BlackBerry takes Monday afternoon off
Second outage in a year
Magic Quadrant for Enterprise Backup/Recovery
BlackBerry users got some time yesterday to smell the flowers and talk to their families and friends - the company's email servers went down just after 3pm Eastern Standard Time.
Full service was not restored until about 11pm, although there was intermittent uptime. Users could not check emails or browse the web. It is likely the outage will have caused a backlog of emails which will take a while to clear.
The outage is the second in less than a year, which won't impress some corporate clients.
The service last went down in April across Canada and the US. That outage was caused by an upgrade to its caching system and the failure of its backup systems.

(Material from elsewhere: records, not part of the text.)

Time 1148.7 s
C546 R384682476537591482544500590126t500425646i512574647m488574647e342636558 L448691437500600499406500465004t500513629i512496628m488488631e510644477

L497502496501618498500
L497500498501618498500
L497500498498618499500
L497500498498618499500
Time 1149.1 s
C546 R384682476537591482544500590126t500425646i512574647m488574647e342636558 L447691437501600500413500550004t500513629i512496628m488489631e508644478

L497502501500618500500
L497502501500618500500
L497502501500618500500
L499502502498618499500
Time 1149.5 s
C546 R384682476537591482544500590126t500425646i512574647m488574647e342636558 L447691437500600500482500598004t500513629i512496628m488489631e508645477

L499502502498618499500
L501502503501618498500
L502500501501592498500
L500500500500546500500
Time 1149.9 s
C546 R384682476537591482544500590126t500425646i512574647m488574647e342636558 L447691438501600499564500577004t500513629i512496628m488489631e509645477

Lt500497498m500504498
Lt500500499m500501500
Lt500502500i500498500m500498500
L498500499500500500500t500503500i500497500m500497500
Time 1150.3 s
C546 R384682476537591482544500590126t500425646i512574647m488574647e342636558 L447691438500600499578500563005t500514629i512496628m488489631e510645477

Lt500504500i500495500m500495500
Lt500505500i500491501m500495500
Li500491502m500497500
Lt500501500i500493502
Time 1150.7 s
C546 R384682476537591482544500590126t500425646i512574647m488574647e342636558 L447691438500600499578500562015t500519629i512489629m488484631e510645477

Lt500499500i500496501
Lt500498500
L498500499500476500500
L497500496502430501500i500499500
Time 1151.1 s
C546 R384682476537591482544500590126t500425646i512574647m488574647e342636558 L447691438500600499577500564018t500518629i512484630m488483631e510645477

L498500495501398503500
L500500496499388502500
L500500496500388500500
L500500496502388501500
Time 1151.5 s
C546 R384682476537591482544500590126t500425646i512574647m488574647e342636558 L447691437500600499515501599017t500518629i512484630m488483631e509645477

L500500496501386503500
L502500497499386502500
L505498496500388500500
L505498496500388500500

The worry for BlackBerry is that customers will switch to rival services, especially as there are now several ways to get emails onto a handheld device.
Research in Motion, the company behind the device, sent us the following statement: "BlackBerry data services in the Americas experienced intermittent delays on late Monday afternoon (beginning approximately 3:30 pm eastern). Data service levels were restored in the early evening at approximately 6:30 pm eastern. Voice and SMS services operated normally during this time.
"No messages were lost and message queues began to be cleared after normal service levels were restored. RIM continues to focus on providing industry-leading reliability in its products and services and apologizes to customers for any inconvenience." ®
COMMENTS
Down with mobile e-mail
Why do companies insist on equipping their employees with a mobile e-mail device.
Surely time away from a desk should be treated as a rest for the eyes, why squint at a small screen?
I'd do a job where I had to carry a company mobile but one sniff of having to use a Winmobile or Crackberry to read and respond to e-mail and it'd be bye bye.
Am trying to let the mail mound up on my exchange account at work so eventually it'll bouncing mail and I can then say, why dont you come speak to me instead?'
Why outsource your mobile email?
Who in their right mind outsources something as crucial as their mobile email servers? I still can't understand why every smackberry in the world has to run off RIM's NOC?
Surely the Exchange route of simply connecting with your own email server (under your company's control and responsibility) is the best model?
I hate my crackberry, especially when shit like this happens.
/bfg
re: @Clemens Wachter
"Rule of three?? Anyway, you have an arbitary figure of 0.001% = 20 hrs. Ignoring the fact you used 0,001 and therfore 1 and also 99,999% where did you get a period of 20hrs?"
20hrs... "So they had 12hrs downtime in April 2007 and 8hrs yesterday. 20hrs in 11 months.", or was that too difficult to read?
in some countries , is used as the decimal point, or was that too difficult to guess?
you have difficulty with english, deductive reasoning and simple arithmetic, i know... you work for virgin media broadband technical support, aicmfp!